Ketika aku di luar hotel, benar saja, orang-orang yang masih berlalu-lalang di malam hari melihatku seperti dugaanku sebelumnya. Bukti itu semakin kuat saat mereka melihatku berdiri di depan hotel. Rasanya aku ingin menghilang dari muka bumi ini. Apa yang akan kulakukan sekarang? Pulang ke rumah dan mengurung di kamar terus menerus agar aku tidak bertemu si brengsek itu? Atau pergi ke apartemen Peter dan--tidak tidak. Aku tidak mau bertatap muka dengan si mulut keparat itu. Tetapi bagaimana dengan Ashley? Dia satu-satunya sahabat dan harapan yang kumiliki!

Aku harus menghubungi Ashley. Aku merogoh tasku dan mengambil handphone. Sialan, handphone-ku mati. Astaga, apa yang harus kulakukan sekarang!? Air mataku menetes kembali. Aku berjalan tanpa tujuan. Kedua tanganku secara otomatis memukul kepalaku dan menjambak rambutku sendiri. Aku tidak berguna. Tidak diinginkan. Selalu dipandang remeh orang-orang. Aku benci hidupku. Mengapa aku tidak bisa hidup normal seperti remaja lainnya? Aku juga ingin seperti mereka. Aku tidak layak hidup di dunia ini. Aku...

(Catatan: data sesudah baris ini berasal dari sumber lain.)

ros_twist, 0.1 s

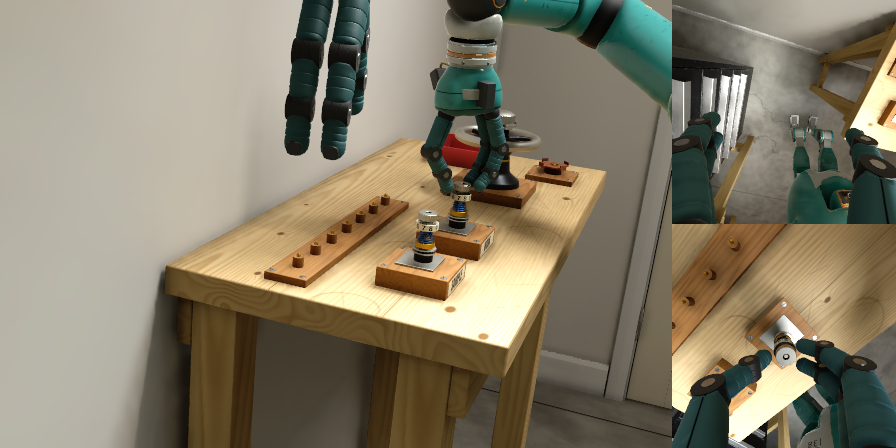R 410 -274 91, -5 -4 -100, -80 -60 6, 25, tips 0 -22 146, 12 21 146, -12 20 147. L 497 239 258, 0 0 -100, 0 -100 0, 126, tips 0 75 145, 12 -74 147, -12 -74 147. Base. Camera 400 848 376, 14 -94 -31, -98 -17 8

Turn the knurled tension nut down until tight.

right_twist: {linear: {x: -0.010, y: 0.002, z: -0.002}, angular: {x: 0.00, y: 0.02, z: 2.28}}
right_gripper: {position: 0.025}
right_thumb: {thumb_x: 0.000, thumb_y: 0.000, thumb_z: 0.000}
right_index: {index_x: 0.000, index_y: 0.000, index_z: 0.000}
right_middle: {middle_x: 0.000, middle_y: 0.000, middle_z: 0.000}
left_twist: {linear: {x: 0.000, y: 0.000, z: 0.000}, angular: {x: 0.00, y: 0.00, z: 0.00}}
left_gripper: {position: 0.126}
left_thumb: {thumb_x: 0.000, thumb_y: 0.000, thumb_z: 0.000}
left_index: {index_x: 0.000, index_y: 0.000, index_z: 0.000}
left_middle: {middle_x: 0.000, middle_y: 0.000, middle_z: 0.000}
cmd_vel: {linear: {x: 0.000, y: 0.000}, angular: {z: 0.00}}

Tiba-tiba seorang pria mencengkram tanganku. Aku terkejut setengah mati. Sebelum aku melakukan perlawanan, ia mendorongku ke tanah. Aku memejamkan mata menahan sakit. Setelah rasa sakitnya mulai berkurang, aku memberanikan diri untuk membuka mata. Pria itu mendekatiku. Aku menjauh dan menjauh sampai akhirnya punggungku menabrak dinding.

"Apa yang kau mau?" Aku bertanya pada si pemilik mata berwarna hijau tersebut.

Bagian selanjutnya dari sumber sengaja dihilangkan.